We now prove necessity and sufficiency.

Assume first that the system has distinct positive solutions. By positivity,

$$a=x+y+z>0.$$

Lemma 1 gives

$$z=\frac{a^2-b^2}{2a}>0,$$

hence

$$a^2>b^2.$$

Since $x$ and $y$ are distinct positive numbers, Lemma 2 applies, and Lemma 3 yields

$$3(a^2-b^2)^2<4a^2b^2.$$

Thus every admissible pair $(a,b)$ satisfies

$$a>0,\qquad a^2>b^2,\qquad 3(a^2-b^2)^2<4a^2b^2.$$

Conversely, suppose

$$a>0,\qquad a^2>b^2,\qquad 3(a^2-b^2)^2<4a^2b^2.$$

Define

$$z=\frac{a^2-b^2}{2a}.$$

Since $a>0$ and $a^2>b^2$,

$$z>0.$$

Consider the quadratic

$$t^2-(a-z)t+z^2=0.$$

Its discriminant satisfies

$$(a-z)^2-4z^2>0$$

by Lemma 3, so it has two distinct real roots $x,y$. Their product is

$$xy=z^2>0,$$

and their sum is

$$x+y=a-z>0,$$

hence both roots are positive.

By construction,

$$x+y+z=a, \qquad xy=z^2.$$

Finally,

$$x^2+y^2+z^2 = (x+y)^2-2xy+z^2 = (a-z)^2-z^2.$$

Lemma 1 implies

$$(a-z)^2=b^2+z^2,$$

hence

$$x^2+y^2+z^2=b^2.$$

Thus the system possesses distinct positive solutions.

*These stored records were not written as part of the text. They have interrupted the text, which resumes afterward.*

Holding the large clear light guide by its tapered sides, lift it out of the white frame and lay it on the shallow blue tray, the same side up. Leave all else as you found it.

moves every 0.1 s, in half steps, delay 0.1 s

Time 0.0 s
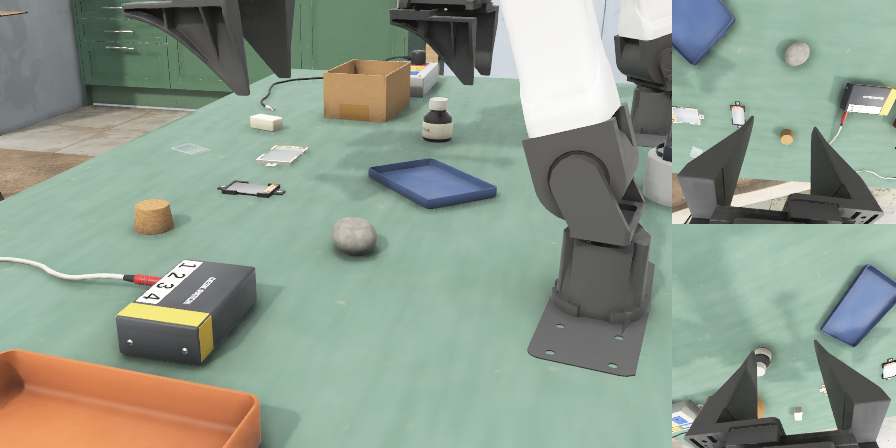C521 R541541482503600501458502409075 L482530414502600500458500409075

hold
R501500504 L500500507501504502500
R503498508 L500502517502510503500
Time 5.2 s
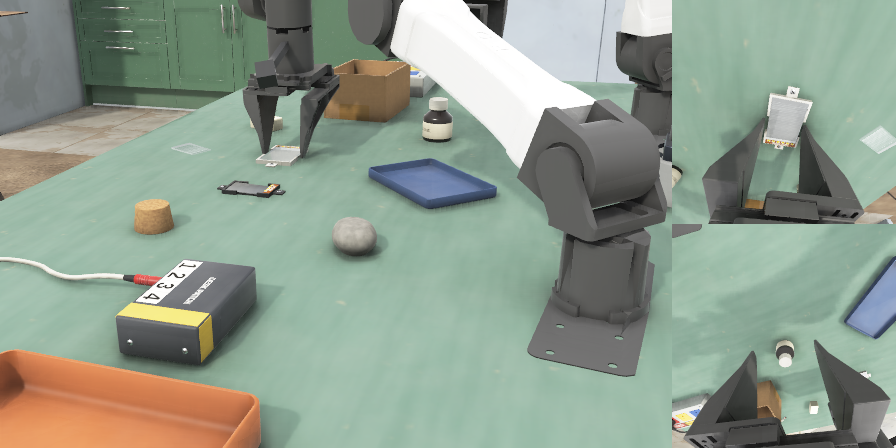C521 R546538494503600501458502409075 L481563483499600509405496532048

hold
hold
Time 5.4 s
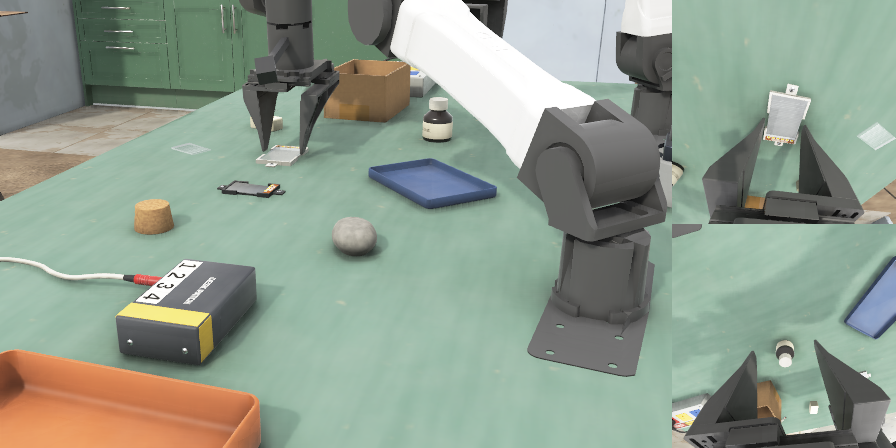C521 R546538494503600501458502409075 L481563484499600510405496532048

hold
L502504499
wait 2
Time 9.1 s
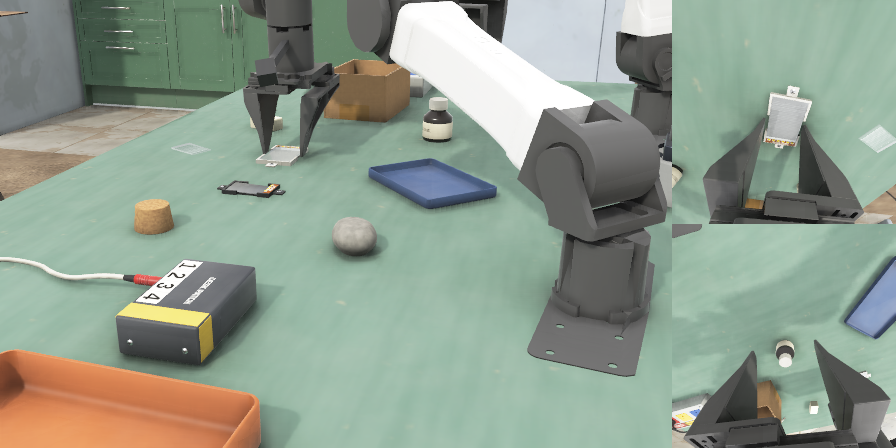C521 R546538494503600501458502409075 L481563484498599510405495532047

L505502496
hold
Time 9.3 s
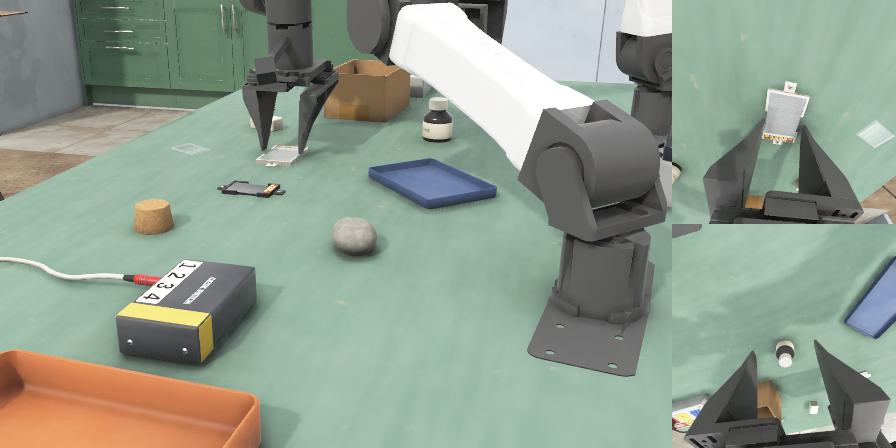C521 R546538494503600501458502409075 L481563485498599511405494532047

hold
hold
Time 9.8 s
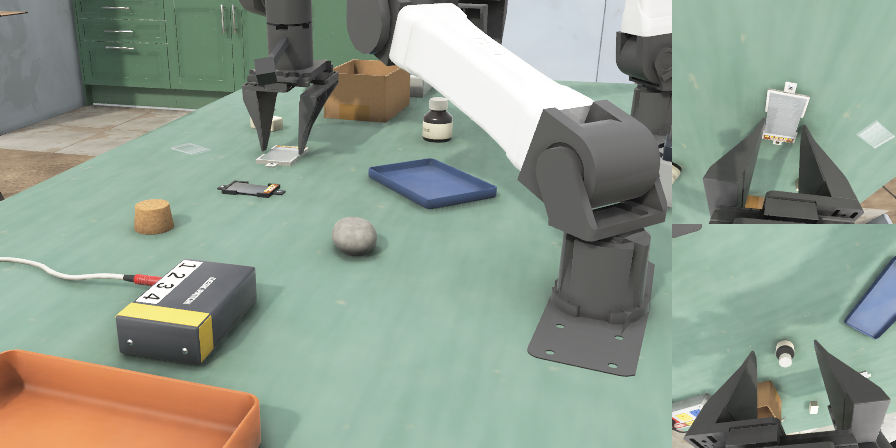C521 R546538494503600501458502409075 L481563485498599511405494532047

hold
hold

Hence the necessary and sufficient conditions are

$$\boxed{ a>0,\qquad a^2>b^2,\qquad 3(a^2-b^2)^2<4a^2b^2 }.$$

Verification of Key Steps

The first delicate step is the derivation of

$$z=\frac{a^2-b^2}{2a}.$$

Re-derive it independently:

$$x+y=a-z, \qquad xy=z^2,$$

so

$$(a-z)^2=(x+y)^2=x^2+y^2+2xy.$$

Substitute

$$x^2+y^2=b^2-z^2$$

and

$$xy=z^2,$$

obtaining

$$(a-z)^2=b^2+z^2.$$

After cancellation,

$$a^2-2az=b^2.$$

A careless argument may forget that division by $a$ requires $a\neq0$. Positivity of the variables supplies $a>0$.

The second delicate step is positivity of the roots. For a quadratic

$$t^2-St+P,$$

real distinct roots with

$$P>0$$

need not both be positive; they could both be negative. The extra condition

$$S>0$$

is essential. Here,

$$S=a-z=x+y>0,$$

which follows from positivity of $z$ and

$$a=x+y+z.$$

The third delicate step is the conversion of the discriminant inequality into a condition on $a,b$. Starting from

$$(a-z)^2>4z^2$$

and substituting

$$z=\frac{a^2-b^2}{2a},$$

a sign mistake in clearing denominators can reverse the inequality. Since

$$a>0,$$

multiplication by

$$4a^2$$

preserves the inequality direction.

Alternative Approaches

A different route introduces

$$s=x+y, \qquad p=xy.$$

Since

$$p=z^2$$

and

$$s=a-z,$$

the second equation becomes

$$s^2-2p+z^2=b^2,$$

which simplifies to

$$(a-z)^2-z^2=b^2.$$

This again produces the same formula for $z$, after which positivity and distinctness reduce to the quadratic condition

$$s^2>4p.$$

Another possible strategy uses symmetric polynomials. Since

$$x+y+z=a$$

and

$$x^2+y^2+z^2=a^2-2(xy+yz+zx),$$

one may derive

$$xy+xz+yz=\frac{a^2-b^2}{2}.$$

Using

$$xy=z^2,$$

this becomes

$$z(x+y+z)=\frac{a^2-b^2}{2},$$

hence

$$az=\frac{a^2-b^2}{2}.$$

The remainder proceeds through the quadratic for $x,y$. The main approach is preferable because it reaches the key formula for $z$ more directly and keeps every condition tied to a concrete quadratic discriminant.